For heart repair, call RNA
After attack, small molecules help contracting cells regenerate in mice
When people suffer a heart attack, they can’t regrow muscle cells that have died after being deprived of oxygen. But mice injected with small RNA molecules following heart attacks do regenerate cardiac muscle, researchers report in the March 18 Science Translational Medicine.
Scientists knew that a cluster of microRNAs, tiny molecules that keep genes from being turned on, are active in animal embryos at the same time that heart cells grow and divide. The RNA suppresses signals that tell organs to stop making new cells, a team of American and Chinese researchers found.
When the researchers deleted the microRNA group in mouse embryos, the rodents had less cell growth during the early stages of development. Making the microRNAs more active led to mice born with overlarge hearts.

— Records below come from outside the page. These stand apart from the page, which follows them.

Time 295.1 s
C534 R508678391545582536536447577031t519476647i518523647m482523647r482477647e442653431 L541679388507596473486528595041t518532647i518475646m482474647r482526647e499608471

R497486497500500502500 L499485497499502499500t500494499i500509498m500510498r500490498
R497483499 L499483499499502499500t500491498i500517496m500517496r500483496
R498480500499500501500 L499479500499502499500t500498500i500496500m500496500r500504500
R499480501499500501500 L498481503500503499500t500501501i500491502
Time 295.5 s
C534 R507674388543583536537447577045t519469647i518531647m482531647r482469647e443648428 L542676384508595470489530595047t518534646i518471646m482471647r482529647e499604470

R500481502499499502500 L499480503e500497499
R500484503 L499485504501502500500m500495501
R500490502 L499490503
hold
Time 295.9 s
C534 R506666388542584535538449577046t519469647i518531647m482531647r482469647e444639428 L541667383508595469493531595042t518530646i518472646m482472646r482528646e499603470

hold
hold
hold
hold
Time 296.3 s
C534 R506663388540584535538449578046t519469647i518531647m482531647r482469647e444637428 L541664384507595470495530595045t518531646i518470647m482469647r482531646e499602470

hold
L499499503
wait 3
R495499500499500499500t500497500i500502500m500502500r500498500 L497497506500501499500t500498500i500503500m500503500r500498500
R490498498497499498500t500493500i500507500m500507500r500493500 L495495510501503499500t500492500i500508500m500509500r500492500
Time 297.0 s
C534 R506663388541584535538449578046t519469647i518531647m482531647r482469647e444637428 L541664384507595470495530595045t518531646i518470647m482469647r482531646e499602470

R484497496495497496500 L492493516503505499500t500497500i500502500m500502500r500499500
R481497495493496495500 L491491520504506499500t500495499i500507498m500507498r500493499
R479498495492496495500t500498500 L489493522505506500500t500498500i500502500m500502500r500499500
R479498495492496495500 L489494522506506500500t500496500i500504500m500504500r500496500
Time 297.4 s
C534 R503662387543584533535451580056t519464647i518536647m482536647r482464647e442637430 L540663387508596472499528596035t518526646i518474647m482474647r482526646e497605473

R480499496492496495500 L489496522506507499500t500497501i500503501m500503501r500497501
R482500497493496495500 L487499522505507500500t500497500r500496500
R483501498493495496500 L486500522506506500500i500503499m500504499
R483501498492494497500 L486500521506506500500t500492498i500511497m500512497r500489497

The researchers then switched on production of the RNA molecules in adult mice that had suffered heart attacks. The rodents grew back heart muscle cells and had little scarring, which normally prevents the healing heart from contracting well.
After six to 12 weeks, though, the rodents’ hearts failed. “The muscle cells would continue to want to divide, and dividing cells don’t contract as well as nondividing cells,” says study coauthor Edward Morrisey, a developmental biologist at the University of Pennsylvania.
But when Morrisey and his team injected post–heart attack mice for seven days with short-lived molecules that simulate the effects of the microRNA, most of the animals survived.
“This is probably going to be a very useful way to promote cardiac regeneration, but the timing of it’s going to be really critical,” Morrisey says. “You’re going to want to do it for a very short window of time after cardiac injury.”
Next, Morrisey wants to see if the technique works in larger animals such as pigs.